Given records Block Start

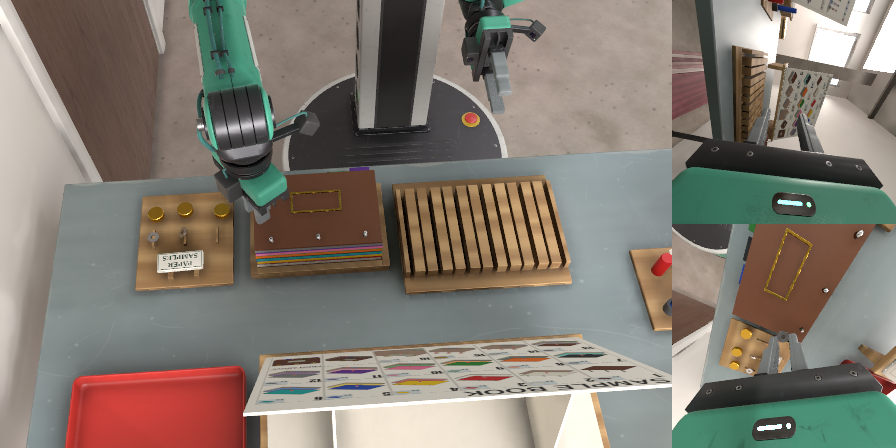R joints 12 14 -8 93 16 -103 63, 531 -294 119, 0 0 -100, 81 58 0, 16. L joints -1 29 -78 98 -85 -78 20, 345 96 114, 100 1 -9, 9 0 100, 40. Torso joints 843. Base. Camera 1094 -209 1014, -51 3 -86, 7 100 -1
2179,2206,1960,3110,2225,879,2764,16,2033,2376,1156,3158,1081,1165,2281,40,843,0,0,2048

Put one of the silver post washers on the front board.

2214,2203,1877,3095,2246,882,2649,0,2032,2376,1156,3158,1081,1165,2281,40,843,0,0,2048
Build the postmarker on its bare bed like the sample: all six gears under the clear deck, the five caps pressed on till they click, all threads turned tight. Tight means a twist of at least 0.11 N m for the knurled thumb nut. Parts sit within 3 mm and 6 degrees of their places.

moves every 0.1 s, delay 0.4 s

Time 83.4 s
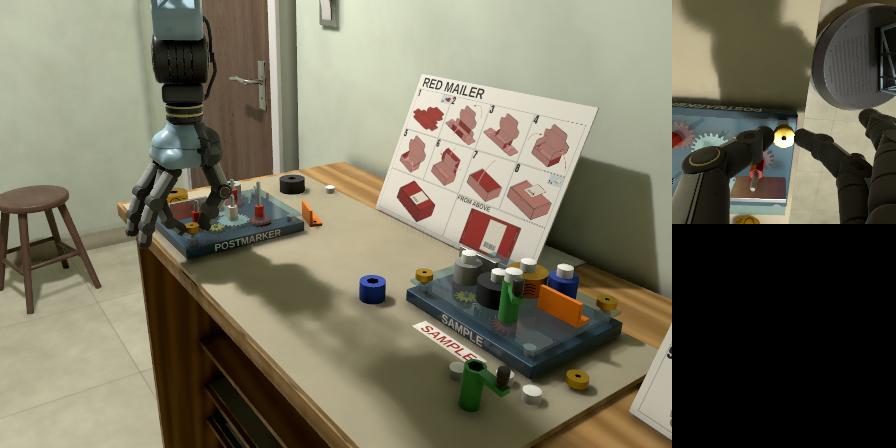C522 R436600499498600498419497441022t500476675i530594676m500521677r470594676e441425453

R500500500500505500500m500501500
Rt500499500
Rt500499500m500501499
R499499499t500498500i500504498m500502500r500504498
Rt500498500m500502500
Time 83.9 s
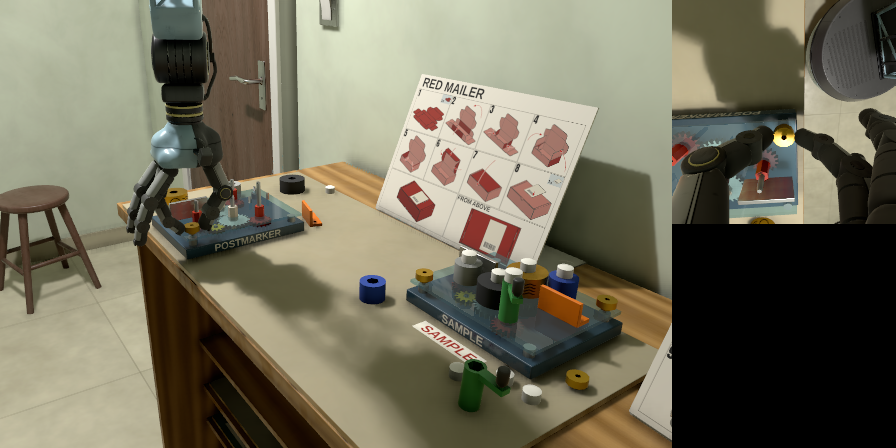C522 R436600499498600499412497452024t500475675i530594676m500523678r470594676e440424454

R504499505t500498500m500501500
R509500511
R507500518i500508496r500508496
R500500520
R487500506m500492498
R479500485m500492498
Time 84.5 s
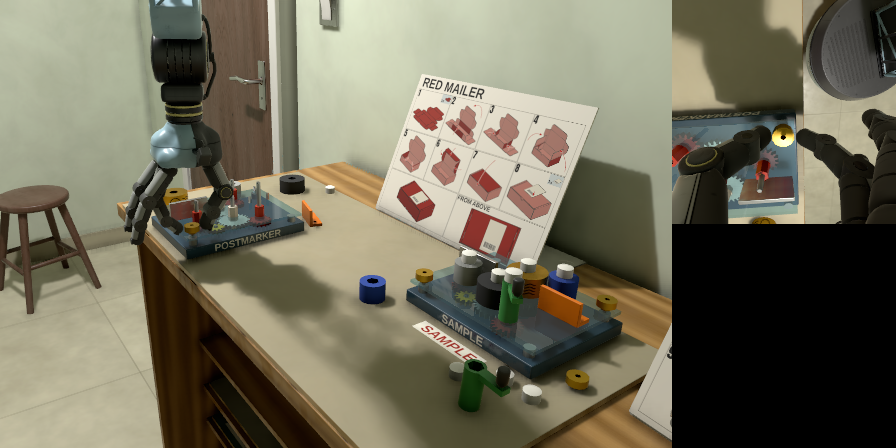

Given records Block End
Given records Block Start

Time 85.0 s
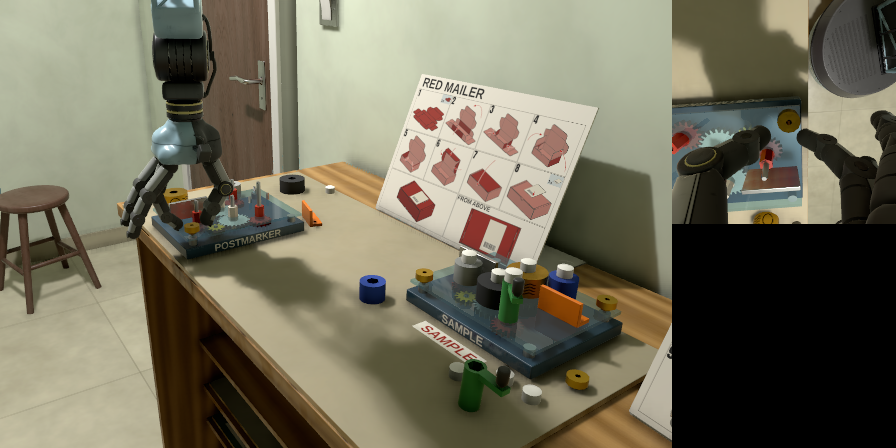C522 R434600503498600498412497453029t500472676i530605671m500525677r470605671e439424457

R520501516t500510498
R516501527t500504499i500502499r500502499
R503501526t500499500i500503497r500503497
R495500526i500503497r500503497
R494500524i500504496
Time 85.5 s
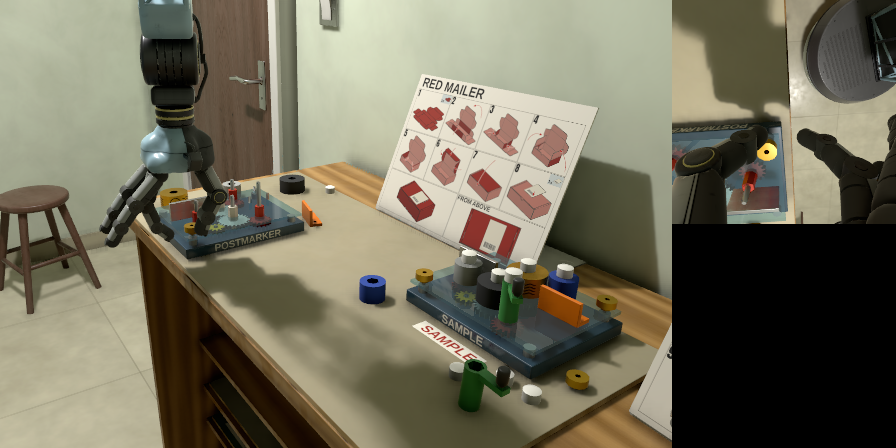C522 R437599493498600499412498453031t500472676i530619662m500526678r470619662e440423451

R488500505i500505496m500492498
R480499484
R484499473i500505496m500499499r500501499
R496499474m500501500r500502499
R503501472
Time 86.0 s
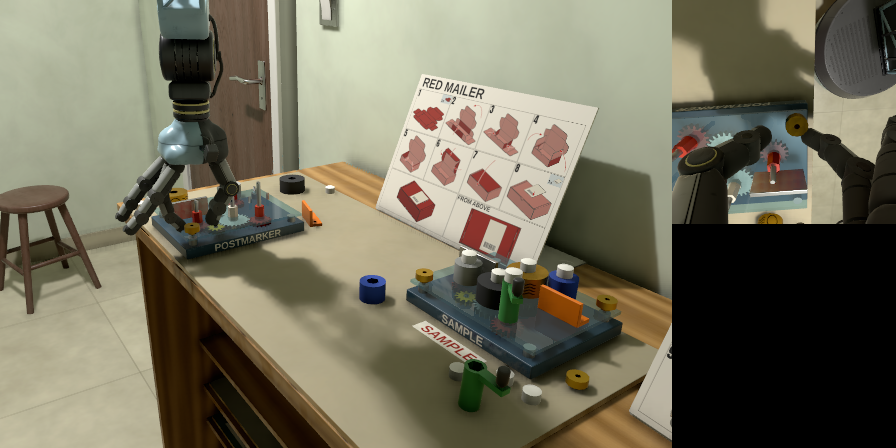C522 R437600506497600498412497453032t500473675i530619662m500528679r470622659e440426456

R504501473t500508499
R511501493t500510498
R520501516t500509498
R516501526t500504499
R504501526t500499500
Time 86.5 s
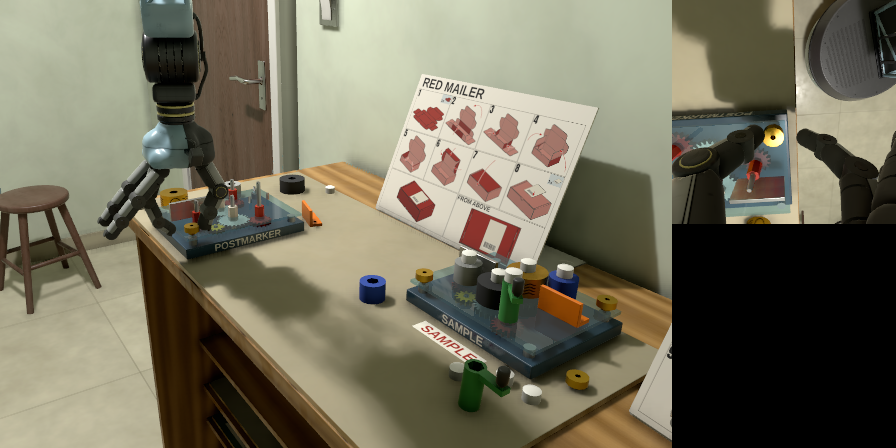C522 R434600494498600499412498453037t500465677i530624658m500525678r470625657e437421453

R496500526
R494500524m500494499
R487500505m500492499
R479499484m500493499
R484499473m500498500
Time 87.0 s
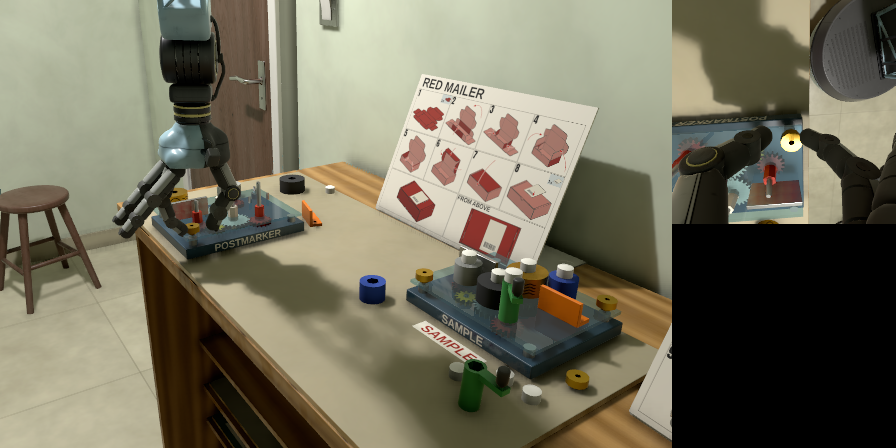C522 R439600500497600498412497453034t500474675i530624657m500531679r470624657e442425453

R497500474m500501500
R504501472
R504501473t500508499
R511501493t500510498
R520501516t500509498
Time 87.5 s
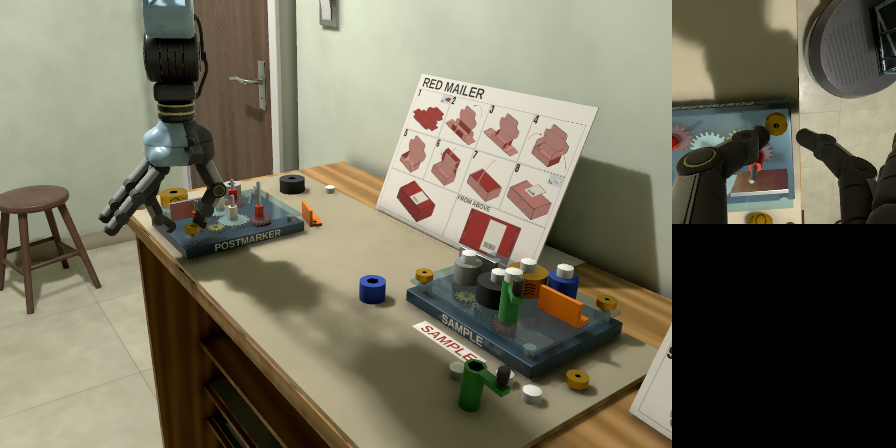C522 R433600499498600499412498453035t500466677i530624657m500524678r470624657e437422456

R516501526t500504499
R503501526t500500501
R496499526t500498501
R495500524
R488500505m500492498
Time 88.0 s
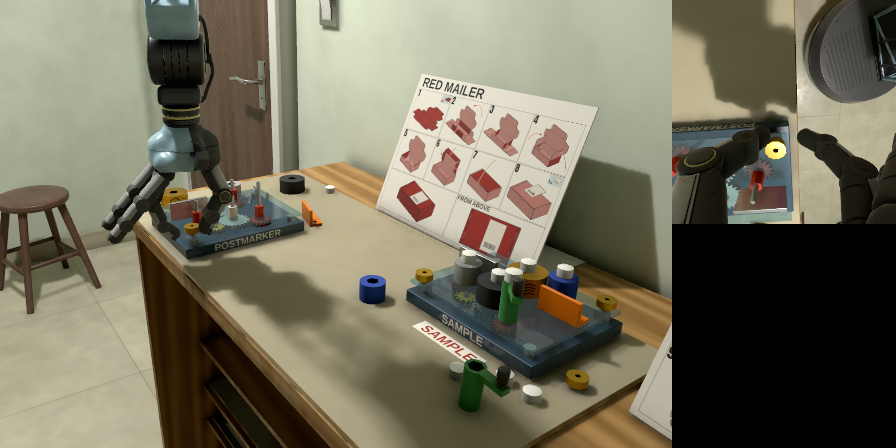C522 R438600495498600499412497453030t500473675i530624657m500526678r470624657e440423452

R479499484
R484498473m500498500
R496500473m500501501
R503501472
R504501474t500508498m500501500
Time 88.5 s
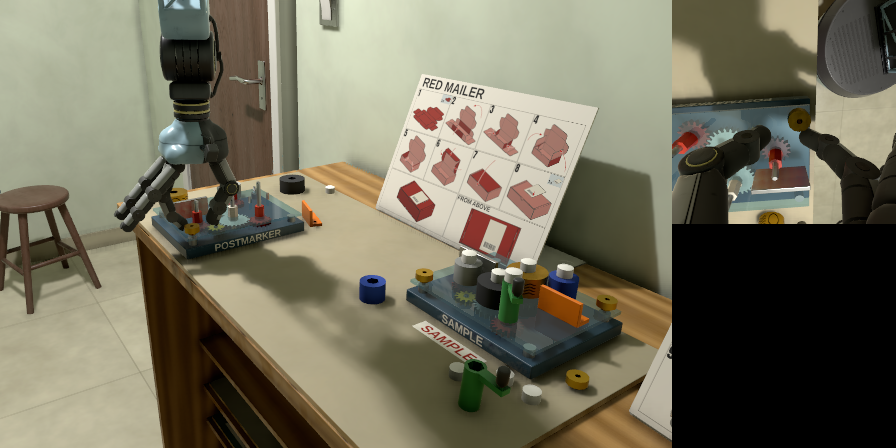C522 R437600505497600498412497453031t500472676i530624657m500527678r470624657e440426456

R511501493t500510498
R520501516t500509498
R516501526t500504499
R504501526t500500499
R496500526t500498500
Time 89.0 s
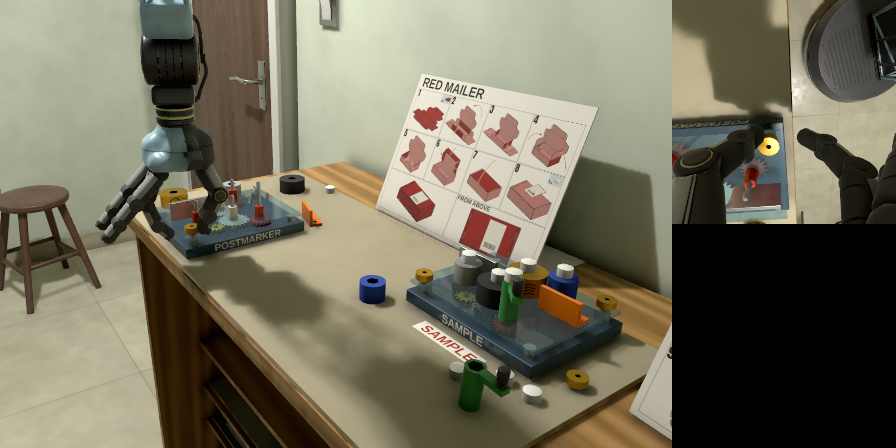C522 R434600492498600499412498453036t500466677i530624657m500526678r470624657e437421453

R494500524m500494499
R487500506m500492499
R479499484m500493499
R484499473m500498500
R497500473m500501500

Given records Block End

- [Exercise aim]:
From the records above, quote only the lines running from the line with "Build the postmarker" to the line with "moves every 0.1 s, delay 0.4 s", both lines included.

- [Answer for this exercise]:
Build the postmarker on its bare bed like the sample: all six gears under the clear deck, the five caps pressed on till they click, all threads turned tight. Tight means a twist of at least 0.11 N m for the knurled thumb nut. Parts sit within 3 mm and 6 degrees of their places.

moves every 0.1 s, delay 0.4 s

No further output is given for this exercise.